Understanding Docker Build Cache Docker uses a build cache to speed up the build process. Each instruction in your Dockerfile is treated as a separate layer. If the layer hasn't changed, docker caches these layers and reuses them in subsequent builds. This means that if you modify an instruction in your Dockerfile, Docker will use the cache for all the layers before the modified instruction and rebuild the layers after it. This happens because each layer depends on the layers before it. Modifying an instruction changes the state of the image, and subsequent layers need to be rebuilt to ensure consistency and include the changes.

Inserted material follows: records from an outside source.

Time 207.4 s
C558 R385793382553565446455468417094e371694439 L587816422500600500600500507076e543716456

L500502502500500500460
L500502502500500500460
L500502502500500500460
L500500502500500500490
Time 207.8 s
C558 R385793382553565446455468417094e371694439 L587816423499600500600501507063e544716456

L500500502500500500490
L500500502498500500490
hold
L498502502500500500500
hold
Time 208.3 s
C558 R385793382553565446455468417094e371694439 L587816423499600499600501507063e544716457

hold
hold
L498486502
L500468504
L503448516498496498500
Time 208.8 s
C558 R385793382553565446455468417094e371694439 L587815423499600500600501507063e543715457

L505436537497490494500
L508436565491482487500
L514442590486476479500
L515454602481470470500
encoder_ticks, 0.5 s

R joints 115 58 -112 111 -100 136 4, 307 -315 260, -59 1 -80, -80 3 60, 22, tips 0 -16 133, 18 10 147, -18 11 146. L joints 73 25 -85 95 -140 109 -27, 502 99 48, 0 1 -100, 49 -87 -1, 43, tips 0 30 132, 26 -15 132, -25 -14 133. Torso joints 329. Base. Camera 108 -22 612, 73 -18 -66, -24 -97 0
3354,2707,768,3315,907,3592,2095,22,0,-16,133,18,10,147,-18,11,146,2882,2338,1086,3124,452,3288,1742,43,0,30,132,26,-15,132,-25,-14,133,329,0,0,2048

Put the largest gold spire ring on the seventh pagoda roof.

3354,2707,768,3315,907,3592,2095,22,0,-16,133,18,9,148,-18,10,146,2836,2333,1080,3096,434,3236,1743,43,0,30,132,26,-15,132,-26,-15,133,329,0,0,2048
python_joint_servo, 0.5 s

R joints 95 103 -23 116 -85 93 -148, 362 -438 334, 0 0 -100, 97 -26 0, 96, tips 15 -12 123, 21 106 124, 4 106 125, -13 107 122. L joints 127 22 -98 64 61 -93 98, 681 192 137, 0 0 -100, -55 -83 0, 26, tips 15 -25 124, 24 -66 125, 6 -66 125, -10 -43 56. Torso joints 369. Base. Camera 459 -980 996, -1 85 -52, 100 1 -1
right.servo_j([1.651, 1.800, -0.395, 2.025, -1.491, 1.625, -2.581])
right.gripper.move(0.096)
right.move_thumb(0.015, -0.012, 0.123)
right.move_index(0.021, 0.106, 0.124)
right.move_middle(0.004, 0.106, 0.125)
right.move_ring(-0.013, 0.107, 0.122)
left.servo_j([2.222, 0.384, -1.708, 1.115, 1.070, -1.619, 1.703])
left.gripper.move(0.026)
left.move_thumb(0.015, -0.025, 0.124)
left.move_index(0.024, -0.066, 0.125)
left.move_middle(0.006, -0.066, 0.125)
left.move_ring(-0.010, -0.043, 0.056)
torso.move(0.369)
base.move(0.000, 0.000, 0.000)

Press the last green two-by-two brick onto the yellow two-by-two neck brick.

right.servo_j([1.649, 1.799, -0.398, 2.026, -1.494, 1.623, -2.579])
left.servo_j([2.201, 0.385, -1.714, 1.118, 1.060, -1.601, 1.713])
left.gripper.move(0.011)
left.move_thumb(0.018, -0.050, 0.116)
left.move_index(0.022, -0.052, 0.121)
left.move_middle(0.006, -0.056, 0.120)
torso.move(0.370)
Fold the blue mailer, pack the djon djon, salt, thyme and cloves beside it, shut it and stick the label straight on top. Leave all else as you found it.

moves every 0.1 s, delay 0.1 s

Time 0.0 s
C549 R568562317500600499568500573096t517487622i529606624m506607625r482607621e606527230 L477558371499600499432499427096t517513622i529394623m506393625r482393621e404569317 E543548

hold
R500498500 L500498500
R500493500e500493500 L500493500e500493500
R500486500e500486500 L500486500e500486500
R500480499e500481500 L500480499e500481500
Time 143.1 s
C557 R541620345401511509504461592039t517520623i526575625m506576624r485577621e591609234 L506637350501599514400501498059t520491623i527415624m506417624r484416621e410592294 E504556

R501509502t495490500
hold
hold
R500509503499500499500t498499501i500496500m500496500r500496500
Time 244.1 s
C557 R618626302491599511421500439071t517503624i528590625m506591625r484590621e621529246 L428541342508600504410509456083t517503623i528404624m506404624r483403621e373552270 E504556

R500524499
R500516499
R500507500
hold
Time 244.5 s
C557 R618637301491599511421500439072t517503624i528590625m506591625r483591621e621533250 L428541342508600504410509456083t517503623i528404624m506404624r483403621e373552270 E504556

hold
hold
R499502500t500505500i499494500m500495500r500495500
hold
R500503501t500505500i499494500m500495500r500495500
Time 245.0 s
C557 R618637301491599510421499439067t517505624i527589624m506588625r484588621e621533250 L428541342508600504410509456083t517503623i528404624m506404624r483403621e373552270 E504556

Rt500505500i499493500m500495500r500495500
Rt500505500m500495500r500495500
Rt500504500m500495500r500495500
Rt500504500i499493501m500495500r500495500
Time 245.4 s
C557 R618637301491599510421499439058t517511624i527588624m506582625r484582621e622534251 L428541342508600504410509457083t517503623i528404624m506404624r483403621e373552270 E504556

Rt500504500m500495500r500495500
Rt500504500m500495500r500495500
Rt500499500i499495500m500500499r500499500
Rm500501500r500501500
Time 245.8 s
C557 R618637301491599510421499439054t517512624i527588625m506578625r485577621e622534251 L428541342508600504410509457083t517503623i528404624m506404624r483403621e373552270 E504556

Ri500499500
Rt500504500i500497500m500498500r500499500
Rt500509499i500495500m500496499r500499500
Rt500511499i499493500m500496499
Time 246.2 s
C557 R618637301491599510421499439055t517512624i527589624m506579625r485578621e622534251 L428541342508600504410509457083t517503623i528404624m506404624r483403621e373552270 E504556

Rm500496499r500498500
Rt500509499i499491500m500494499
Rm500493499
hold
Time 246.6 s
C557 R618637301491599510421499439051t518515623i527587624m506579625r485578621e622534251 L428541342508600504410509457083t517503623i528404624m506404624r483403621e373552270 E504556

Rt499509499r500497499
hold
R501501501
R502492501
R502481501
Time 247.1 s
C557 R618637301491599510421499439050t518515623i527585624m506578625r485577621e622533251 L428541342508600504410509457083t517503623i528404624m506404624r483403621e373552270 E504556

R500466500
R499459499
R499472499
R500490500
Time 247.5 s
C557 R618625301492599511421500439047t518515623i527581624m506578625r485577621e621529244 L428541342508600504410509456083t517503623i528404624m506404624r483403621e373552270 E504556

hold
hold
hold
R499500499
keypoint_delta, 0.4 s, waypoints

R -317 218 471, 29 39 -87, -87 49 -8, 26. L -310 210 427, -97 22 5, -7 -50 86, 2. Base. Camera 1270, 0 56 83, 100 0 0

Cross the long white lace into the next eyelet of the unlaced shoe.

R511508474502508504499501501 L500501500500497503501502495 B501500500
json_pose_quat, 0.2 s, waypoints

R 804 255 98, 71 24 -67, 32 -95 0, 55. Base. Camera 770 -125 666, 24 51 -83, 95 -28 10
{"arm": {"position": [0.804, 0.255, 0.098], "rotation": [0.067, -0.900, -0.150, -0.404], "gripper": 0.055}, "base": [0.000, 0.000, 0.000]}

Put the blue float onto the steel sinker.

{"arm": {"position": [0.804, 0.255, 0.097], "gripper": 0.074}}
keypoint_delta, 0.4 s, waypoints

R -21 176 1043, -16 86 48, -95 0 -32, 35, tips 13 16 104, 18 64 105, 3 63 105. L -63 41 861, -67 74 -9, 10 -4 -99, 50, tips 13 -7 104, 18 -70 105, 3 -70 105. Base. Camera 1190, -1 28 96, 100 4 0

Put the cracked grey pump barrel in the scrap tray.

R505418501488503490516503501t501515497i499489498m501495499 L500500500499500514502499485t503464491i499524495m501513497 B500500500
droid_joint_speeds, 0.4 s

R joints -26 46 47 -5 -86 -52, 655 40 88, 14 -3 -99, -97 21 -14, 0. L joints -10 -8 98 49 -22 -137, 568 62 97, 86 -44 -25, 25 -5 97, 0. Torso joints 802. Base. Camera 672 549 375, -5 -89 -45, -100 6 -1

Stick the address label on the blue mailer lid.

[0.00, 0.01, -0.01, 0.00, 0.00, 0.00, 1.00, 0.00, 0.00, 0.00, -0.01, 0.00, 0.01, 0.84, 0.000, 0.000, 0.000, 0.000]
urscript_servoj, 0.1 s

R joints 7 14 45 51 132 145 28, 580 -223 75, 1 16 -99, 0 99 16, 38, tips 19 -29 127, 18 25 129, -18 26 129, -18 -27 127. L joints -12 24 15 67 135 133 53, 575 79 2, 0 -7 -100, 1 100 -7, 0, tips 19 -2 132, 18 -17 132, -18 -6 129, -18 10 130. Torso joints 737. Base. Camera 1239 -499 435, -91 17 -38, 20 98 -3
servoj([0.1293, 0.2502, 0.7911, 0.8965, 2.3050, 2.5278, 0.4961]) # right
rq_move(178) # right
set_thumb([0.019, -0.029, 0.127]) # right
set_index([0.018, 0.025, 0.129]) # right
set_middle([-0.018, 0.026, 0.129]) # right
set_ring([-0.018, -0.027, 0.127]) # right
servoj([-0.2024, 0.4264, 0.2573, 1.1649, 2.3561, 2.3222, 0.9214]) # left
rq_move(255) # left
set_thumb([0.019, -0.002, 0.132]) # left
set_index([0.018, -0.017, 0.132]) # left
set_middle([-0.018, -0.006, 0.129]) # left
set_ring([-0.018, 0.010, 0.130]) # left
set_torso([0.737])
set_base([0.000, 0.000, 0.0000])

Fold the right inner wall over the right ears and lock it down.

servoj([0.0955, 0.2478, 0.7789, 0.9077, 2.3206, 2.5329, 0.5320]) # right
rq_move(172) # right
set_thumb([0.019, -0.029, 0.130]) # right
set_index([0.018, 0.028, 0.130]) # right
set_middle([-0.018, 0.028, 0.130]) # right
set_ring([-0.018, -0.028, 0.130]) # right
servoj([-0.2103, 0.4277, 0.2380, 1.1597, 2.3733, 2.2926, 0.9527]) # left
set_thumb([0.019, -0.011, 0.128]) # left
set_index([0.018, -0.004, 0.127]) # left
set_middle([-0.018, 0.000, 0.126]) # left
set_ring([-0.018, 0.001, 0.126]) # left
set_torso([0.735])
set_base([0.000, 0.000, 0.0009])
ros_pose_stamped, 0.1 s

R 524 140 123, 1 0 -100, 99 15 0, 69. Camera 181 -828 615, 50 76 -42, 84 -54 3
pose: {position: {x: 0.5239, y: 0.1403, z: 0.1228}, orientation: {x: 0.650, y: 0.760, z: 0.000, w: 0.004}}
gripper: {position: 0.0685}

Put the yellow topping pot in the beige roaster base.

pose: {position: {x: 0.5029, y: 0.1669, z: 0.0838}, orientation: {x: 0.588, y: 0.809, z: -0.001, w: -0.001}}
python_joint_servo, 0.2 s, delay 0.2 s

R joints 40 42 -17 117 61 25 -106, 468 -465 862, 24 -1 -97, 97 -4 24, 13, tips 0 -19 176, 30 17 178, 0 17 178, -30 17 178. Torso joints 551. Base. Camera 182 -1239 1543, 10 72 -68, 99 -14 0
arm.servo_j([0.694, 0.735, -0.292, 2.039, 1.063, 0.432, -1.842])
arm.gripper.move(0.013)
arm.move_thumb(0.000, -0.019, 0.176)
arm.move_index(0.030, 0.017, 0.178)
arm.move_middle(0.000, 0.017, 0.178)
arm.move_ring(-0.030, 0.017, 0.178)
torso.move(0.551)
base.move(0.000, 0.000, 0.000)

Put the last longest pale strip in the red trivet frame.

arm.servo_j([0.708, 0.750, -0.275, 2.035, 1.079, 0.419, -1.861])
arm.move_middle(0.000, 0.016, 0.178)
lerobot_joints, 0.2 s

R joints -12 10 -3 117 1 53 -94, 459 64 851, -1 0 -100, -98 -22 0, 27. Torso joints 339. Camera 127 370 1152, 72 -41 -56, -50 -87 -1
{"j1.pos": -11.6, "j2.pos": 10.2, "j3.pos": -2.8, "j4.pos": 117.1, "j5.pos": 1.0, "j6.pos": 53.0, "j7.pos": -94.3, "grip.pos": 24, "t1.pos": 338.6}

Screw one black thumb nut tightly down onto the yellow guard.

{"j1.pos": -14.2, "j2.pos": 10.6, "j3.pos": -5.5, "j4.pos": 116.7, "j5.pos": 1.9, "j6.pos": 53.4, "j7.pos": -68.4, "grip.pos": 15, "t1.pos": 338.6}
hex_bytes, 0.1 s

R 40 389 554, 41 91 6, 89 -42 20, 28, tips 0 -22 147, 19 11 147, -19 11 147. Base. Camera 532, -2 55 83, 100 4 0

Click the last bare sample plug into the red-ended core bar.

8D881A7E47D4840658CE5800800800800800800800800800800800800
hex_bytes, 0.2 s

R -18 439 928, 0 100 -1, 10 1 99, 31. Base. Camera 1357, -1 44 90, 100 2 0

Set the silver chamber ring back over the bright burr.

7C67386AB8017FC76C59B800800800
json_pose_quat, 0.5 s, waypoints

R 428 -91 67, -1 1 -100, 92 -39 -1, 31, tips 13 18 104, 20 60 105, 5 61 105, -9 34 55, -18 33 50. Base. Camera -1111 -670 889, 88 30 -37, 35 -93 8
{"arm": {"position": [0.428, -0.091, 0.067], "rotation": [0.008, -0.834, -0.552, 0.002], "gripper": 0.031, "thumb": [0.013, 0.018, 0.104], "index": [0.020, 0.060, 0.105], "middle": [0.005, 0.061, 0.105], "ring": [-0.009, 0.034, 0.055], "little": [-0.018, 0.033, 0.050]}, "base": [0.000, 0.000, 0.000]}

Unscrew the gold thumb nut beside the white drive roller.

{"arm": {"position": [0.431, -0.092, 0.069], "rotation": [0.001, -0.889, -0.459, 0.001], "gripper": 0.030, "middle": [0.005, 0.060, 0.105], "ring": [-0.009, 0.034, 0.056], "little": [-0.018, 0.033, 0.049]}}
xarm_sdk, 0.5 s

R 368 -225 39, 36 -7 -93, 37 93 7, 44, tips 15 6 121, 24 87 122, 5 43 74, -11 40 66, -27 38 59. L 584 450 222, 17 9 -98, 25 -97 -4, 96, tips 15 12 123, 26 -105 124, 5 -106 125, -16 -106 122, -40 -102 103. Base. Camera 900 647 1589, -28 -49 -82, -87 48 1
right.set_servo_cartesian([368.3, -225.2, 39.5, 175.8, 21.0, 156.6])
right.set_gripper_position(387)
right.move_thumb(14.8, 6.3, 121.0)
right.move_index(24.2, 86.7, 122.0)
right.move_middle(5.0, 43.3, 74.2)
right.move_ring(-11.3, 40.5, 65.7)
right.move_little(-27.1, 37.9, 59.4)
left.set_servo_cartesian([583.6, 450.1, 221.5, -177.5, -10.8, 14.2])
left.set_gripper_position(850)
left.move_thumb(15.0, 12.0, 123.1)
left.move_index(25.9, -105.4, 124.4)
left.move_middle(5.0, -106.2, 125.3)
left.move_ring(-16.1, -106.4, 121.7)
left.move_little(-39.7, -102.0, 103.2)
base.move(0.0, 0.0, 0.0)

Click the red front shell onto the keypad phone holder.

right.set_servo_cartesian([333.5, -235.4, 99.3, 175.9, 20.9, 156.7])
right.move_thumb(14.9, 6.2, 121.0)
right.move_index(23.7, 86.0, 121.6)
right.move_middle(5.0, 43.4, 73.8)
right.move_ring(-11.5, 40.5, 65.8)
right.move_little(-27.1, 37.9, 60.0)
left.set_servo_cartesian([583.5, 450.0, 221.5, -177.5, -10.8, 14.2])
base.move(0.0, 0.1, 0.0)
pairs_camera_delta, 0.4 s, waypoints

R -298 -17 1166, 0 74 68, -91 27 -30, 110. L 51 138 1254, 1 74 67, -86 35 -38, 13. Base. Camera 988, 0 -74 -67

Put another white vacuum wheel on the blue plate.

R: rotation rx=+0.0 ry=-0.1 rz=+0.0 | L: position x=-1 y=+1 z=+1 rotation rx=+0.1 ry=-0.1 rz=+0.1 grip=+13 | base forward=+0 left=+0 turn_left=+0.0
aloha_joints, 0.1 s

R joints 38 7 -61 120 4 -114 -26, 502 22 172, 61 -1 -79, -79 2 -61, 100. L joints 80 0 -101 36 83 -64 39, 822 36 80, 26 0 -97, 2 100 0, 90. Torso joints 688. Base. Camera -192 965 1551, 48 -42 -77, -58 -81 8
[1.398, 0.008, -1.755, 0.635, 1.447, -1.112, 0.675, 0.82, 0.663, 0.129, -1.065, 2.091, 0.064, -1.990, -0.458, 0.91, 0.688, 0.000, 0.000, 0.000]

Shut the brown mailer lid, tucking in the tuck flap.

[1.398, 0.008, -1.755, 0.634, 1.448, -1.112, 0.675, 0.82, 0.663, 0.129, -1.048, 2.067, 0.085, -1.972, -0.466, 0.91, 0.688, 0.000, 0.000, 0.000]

How to Structure Your Dockerfile The order of instructions in your Dockerfile matters. You should structure your Dockerfile in a way that maximizes cache utilization. Here are a few ways to improve that:
1. Order from least frequently changing to most Place instructions less likely to change at the top of your Dockerfile. For example, if your application dependencies don't change frequently, install them early in the Dockerfile. This way, Docker can reuse the cached layers for these instructions in subsequent builds.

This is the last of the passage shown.